Il problema è solo quantitativo o piuttosto qualitativo?
«La riduzione del personale è bestiale un po’ in tutti i servizi dello Stato e la scuola attuale non fa eccezione: manca il personale e molti contratti sono a tempo determinato, questo comporta ovviamente uno scadere del livello di formazione. In questo senso il maestro unico sarà ancora più catastrofico, perché chi andrà a farlo? Persone che sono state educate in modo specialistico, che hanno visto formarsi il loro pensiero non in modo complessivo, ma con competenze limitate. Il decadimento sarà pesantissimo, soprattutto per l’area più debole, che in Italia sia per numero di insegnanti sia per qualità, è quella delle materie scientifiche».

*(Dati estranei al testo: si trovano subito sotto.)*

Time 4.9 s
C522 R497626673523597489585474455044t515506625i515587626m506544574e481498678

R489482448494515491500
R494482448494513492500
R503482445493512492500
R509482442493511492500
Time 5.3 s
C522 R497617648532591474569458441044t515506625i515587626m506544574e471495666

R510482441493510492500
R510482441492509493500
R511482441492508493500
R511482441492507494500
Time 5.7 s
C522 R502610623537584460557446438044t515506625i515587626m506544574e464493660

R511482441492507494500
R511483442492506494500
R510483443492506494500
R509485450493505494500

Secondo lei quindi gli insegnanti di oggi non hanno le competenze per insegnare tutte le materie?
«Dico che il maestro unico potrebbe avere un senso se si riformasse da zero tutta la formazione dei docenti, a partire dai magisteri e poi dalla facoltà di Scienze della formazione. Ma non solo, perché a questo punto sarebbe necessario rinnovare in breve tempo tutto il personale, sostituendo quello formato fino ad ora con competenze mirate, con nuovi docenti che sanno un po’ (nel senso di poco) di tutto».

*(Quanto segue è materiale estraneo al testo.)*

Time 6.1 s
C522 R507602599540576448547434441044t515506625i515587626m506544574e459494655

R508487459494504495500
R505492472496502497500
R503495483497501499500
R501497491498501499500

Che ne sarà dell’educazione ambientale?
«Teoricamente il maestro unico non è necessariamente negativo per l’educazione ambientale, che come sappiamo dovrebbe essere interdisciplinare, io però continuo a preferire il vecchio sistema che incentivava l’interdisciplinarietà dei singoli insegnanti che interagivano tra loro ognuno per lue competenze.
Senza però la riforma da zero del sistema formativo degli insegnanti, come dicevo prima, io temo che l’educazione ambientale andrà a scomparire e tutti i piccoli passi avanti fatti negli ultimi anni verranno persi. Nell’ambito del decadimento generale di tutta l’area scientifica non vedo proprio quanti docenti potrebbero avere la competenza per insegnare l’educazione ambientale magari incrociandola con i primi rudimenti dell’economia».

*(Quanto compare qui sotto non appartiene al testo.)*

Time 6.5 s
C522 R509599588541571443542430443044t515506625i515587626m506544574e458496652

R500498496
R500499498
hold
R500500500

Ieri al festival della letteratura di Mantova Pennac ha criticato la decisione del governo sostenendo che oggi il vero problema dei docenti è al concorrenza con una società troppo mercantile.
«C’è concorrenza nel senso dei mutati valori della vita per le famiglie di oggi. Io lo vedo con i miei allievi all’università: tutti tentato disperatamente di laurearsi prima possibile imparando poco e in modo superficiale. Spesso li invito a rallentare spiegandolo loro che è meglio arrivare già ben formati nel mondo del lavoro per avere più chance, ma tutti mi rispondono che la famiglia vuole che si laureino al più presto e che prima possibile cominciano a portare i soldi a casa».

Prima non era così?
«Era un po’ diverso, oggi contano solo le parole e non le cose che ci sono dietro, si va avanti a nozionismi e la competitività in Italia è solo sul soldo e non sul sapere. Ma il vero dramma è che la scala dei valori è cambiata perché prima si aspirava a guadagnare per il benessere, oggi invece lo si fa per ottemperare gli obblighi imposti dalla società per farne parte».